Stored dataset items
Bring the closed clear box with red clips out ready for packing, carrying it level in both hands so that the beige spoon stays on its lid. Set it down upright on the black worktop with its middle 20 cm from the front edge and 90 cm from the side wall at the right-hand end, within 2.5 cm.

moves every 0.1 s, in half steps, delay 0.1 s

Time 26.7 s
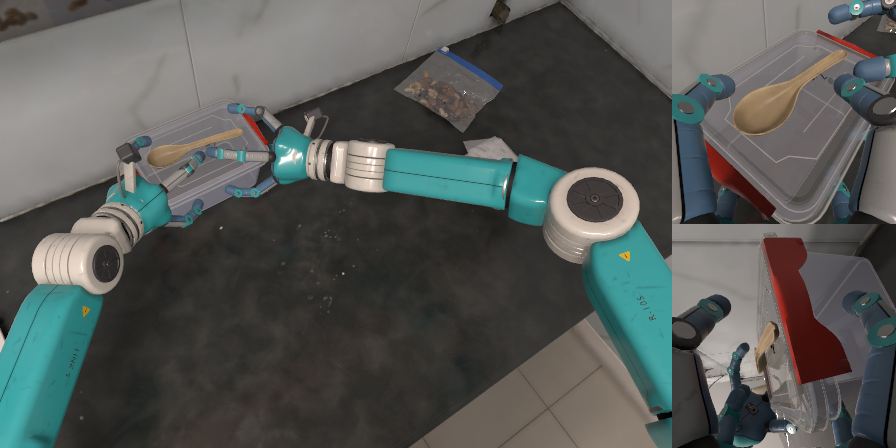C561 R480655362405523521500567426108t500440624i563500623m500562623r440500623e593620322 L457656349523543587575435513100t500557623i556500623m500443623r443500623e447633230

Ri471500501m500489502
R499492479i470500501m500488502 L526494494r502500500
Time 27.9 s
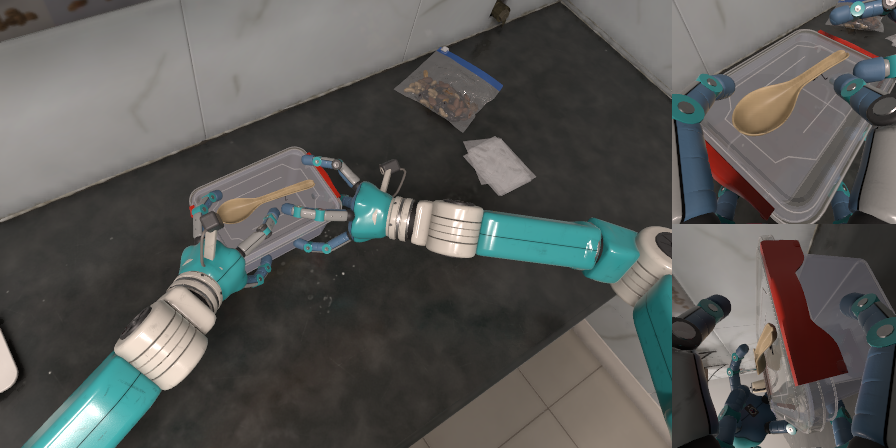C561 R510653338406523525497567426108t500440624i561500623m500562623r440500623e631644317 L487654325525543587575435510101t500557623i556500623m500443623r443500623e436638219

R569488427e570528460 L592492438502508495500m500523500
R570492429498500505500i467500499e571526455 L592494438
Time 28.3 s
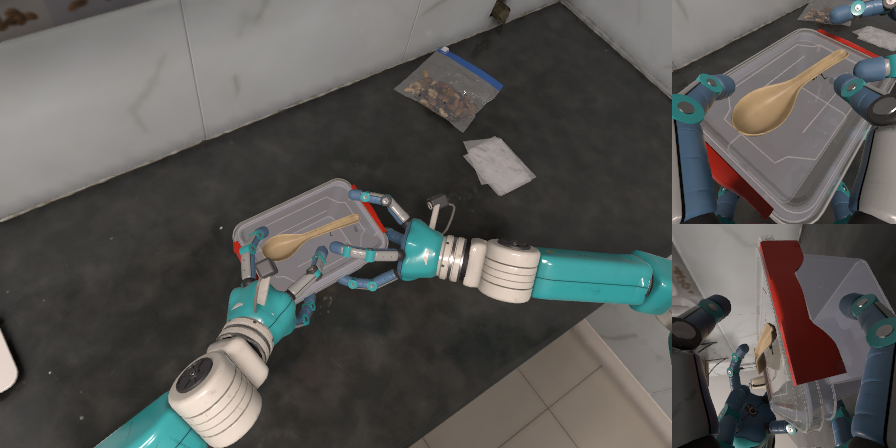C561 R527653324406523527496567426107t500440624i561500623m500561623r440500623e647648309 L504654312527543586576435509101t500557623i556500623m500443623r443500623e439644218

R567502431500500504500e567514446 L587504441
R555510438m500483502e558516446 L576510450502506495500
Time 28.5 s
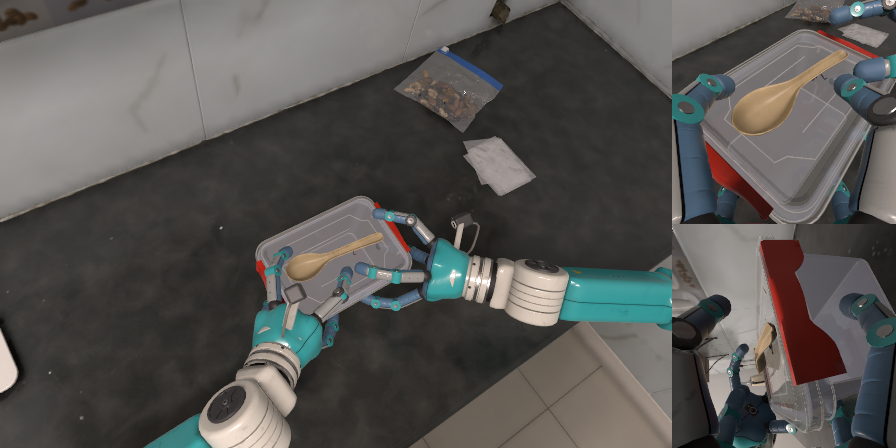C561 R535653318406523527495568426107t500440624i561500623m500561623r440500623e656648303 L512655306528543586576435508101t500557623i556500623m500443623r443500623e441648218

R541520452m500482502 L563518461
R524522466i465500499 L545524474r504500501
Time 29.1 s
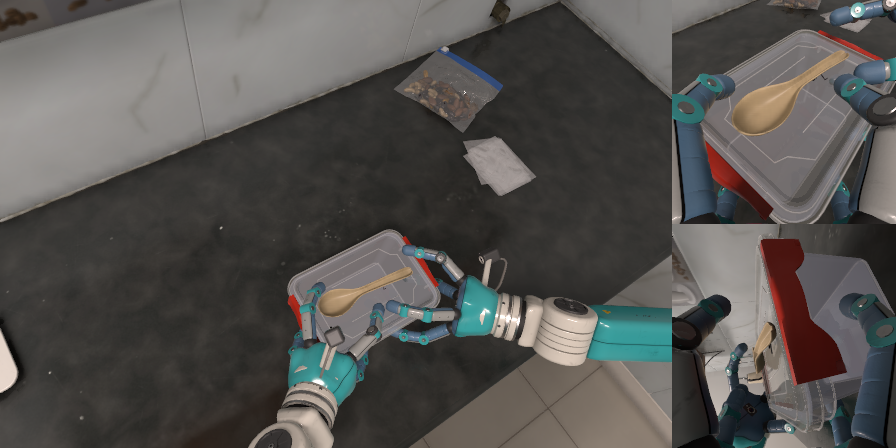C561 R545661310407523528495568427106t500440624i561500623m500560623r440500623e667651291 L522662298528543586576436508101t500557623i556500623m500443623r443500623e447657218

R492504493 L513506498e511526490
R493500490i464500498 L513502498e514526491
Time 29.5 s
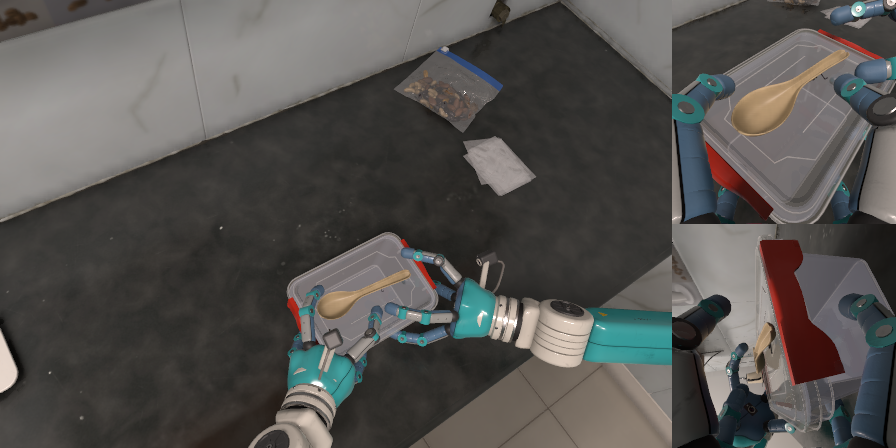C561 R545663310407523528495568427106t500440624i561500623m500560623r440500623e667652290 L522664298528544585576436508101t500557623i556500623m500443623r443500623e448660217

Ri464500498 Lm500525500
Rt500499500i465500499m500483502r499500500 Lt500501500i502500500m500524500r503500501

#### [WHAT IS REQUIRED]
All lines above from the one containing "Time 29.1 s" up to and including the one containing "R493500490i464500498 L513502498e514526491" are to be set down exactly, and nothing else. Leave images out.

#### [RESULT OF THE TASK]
Time 29.1 s
C561 R545661310407523528495568427106t500440624i561500623m500560623r440500623e667651291 L522662298528543586576436508101t500557623i556500623m500443623r443500623e447657218

R492504493 L513506498e511526490
R493500490i464500498 L513502498e514526491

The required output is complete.